Image-to-Image Translation

  • Task: Learn a mapping function to translate an image from a source domain A to a target domain B (e.g., segmentation maps to photos, sketches to photos, day to night).
  • Pix2Pix
    • A conditional GAN (cGAN) approach where the generator is conditioned on the input image from domain A. \(G: A \to B\).
    • Requires Paired Data: Training needs datasets where each image \(x_A\) has a corresponding ground truth image \(x_B\).
    • Loss Function: Combines a conditional GAN loss (discriminator \(D\) tries to distinguish real pairs \((x_A, x_B)\) from fake pairs \((x_A, G(x_A))\)) with a reconstruction loss, typically L1 loss: \[ \mathcal{L}_{L1}(G) = \mathbb{E}_{x_A, x_B}[||x_B - G(x_A)||_1] \] L1 loss is often preferred over L2 (MSE) as it encourages less blurring in the generated images.
    • Architecture: Often uses a “U-Net” architecture for the generator and a “PatchGAN” discriminator (classifies patches of the image as real/fake).
  • CycleGAN
    • Designed for Unpaired Data: Can learn translations when there is no direct one-to-one mapping between images in domain A and domain B (e.g., translating photos of horses to zebras, or photographs to Monet paintings).
    • Architecture: Uses two generators (\(G_{A \to B}\) and \(G_{B \to A}\)) and two discriminators (\(D_A\) and \(D_B\)).
      • \(G_{A \to B}\): Translates A to B. \(D_B\): Distinguishes real B images from generated \(\hat{x}_B = G_{A \to B}(x_A)\).
      • \(G_{B \to A}\): Translates B to A. \(D_A\): Distinguishes real A images from generated \(\hat{x}_A = G_{B \to A}(x_B)\).
    • Cycle Consistency Loss: Ensures that translating an image from A to B and back to A should recover the original image (and vice-versa). \[ \mathcal{L}_{cyc}(G_{A \to B}, G_{B \to A}) = \mathbb{E}_{x_A}[||G_{B \to A}(G_{A \to B}(x_A)) - x_A||_1] + \mathbb{E}_{x_B}[||G_{A \to B}(G_{B \to A}(x_B)) - x_B||_1] \]
    • Total Loss: Sum of the adversarial losses for both mappings and the cycle consistency loss. \[ \mathcal{L}_{total} = \mathcal{L}_{GAN}(G_{A \to B}, D_B) + \mathcal{L}_{GAN}(G_{B \to A}, D_A) + \lambda \mathcal{L}_{cyc}(G_{A \to B}, G_{B \to A}) \] where \(\lambda\) is a hyperparameter controlling the cycle consistency term.

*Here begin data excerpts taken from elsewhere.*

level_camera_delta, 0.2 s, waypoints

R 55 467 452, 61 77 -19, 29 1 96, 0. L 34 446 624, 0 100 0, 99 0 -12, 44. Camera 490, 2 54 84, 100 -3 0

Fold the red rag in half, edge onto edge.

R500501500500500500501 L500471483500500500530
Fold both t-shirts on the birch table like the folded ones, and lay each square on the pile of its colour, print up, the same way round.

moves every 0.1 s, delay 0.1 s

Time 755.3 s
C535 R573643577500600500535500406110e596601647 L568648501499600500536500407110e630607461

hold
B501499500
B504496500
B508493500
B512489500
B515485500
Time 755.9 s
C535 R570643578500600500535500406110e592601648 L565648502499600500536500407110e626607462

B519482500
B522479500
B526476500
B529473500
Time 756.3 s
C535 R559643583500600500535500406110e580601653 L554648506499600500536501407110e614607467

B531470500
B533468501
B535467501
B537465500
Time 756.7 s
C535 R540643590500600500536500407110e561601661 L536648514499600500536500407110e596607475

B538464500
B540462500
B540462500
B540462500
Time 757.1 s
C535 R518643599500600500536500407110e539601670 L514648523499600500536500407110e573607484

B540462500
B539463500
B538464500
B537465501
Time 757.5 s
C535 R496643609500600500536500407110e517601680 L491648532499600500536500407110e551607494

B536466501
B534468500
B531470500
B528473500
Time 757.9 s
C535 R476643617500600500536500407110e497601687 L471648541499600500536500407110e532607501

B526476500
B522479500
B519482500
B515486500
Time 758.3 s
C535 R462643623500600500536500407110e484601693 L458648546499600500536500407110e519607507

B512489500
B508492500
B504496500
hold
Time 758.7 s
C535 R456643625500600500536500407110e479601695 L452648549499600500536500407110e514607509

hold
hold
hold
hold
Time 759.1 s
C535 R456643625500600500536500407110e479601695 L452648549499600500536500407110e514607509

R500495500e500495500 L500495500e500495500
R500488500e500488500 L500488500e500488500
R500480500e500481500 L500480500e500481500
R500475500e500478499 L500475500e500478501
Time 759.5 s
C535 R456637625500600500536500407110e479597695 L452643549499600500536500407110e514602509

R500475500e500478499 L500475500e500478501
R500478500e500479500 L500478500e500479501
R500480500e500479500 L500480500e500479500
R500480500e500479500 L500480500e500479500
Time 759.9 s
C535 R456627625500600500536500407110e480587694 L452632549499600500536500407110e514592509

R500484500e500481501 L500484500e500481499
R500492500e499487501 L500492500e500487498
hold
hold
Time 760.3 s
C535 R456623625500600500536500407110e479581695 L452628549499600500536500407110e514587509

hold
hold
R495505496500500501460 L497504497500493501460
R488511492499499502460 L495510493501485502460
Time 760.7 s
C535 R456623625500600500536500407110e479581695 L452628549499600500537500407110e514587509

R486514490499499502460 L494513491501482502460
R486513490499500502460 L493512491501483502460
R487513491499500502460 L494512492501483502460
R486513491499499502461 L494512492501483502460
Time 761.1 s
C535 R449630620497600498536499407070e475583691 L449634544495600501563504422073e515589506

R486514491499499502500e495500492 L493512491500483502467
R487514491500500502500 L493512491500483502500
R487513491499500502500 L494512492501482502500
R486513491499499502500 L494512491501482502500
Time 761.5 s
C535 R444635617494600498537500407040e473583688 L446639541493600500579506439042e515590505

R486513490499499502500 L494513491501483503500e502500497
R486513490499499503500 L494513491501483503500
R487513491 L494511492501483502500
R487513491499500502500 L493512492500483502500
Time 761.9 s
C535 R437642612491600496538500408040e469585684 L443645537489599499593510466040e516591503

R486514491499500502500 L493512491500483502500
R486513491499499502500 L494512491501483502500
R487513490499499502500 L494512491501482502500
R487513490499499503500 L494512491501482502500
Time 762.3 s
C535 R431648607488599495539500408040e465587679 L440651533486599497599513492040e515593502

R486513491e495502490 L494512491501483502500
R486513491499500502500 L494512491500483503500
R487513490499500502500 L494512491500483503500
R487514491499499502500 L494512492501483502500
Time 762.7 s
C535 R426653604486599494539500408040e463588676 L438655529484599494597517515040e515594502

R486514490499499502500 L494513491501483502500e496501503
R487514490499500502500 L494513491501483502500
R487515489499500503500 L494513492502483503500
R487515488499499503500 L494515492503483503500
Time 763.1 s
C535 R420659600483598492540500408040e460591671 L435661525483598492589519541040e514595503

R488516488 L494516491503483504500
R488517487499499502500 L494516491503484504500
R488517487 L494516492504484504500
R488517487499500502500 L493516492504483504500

Other Applications & Extensions

  • Video-to-Video Translation (Vid2Vid)
    • Extends image translation to video, requiring temporal consistency across generated frames.
  • 3D GANs
    • Generate 3D shapes or scenes, often represented as voxel grids, point clouds, or implicit neural representations.